Makara nodded. I was surprised to see none of this surprised her.
“Did Bunker One fall in the same way?” I asked.
“It fell in a similar way. It was an attack of demons.”
“Demons?”
“They are what they sound like. They’re monsters, from Ragnarok. They’re still very rare around here. You can find them in areas called Blights. You'll know them as soon as you see them, because this weird, purple fungus grows thick on the ground and stinks up the land. All the trees are coated with pink slime. All animals avoid it – except the demon animals, and you will know them because they stink like rotting corpses and have all white eyes.”

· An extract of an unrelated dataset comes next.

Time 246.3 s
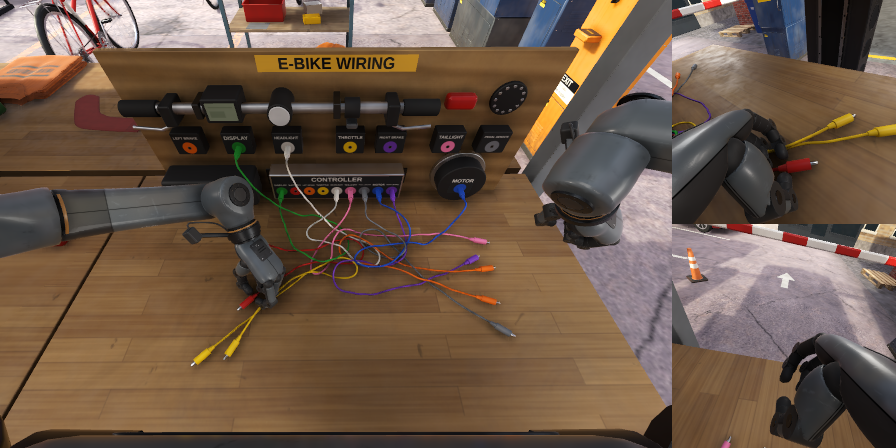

When she said “white eyes,” I couldn’t help but think about Chan, and everyone the xenovirus infected in Bunker 108. It was an image I had been trying to push out of my mind all week. But it sounded like it had happened at Bunker One, too. Only, that would have been twelve years ago. If that was the case, then the human strain of the xenovirus was much older than my father had thought.
I remained quiet as Makara continued.
“The monsters attack any living thing on sight,” Makara said. “That’s how unaffected animals turn – they are bitten, and they become part of the Blight.”
“So, you’re telling me these monsters attacked Bunker One?”
“Yes. They're a lot thicker in Colorado, I guess because it's closer to Ragnarok Crater. But now, it's spreading, even as far as here. It's starting to affect everything. I saw my first Blight in this area about a year ago, farther north. There's more of them, now. There have been mysterious deaths, even by Wasteland standards.”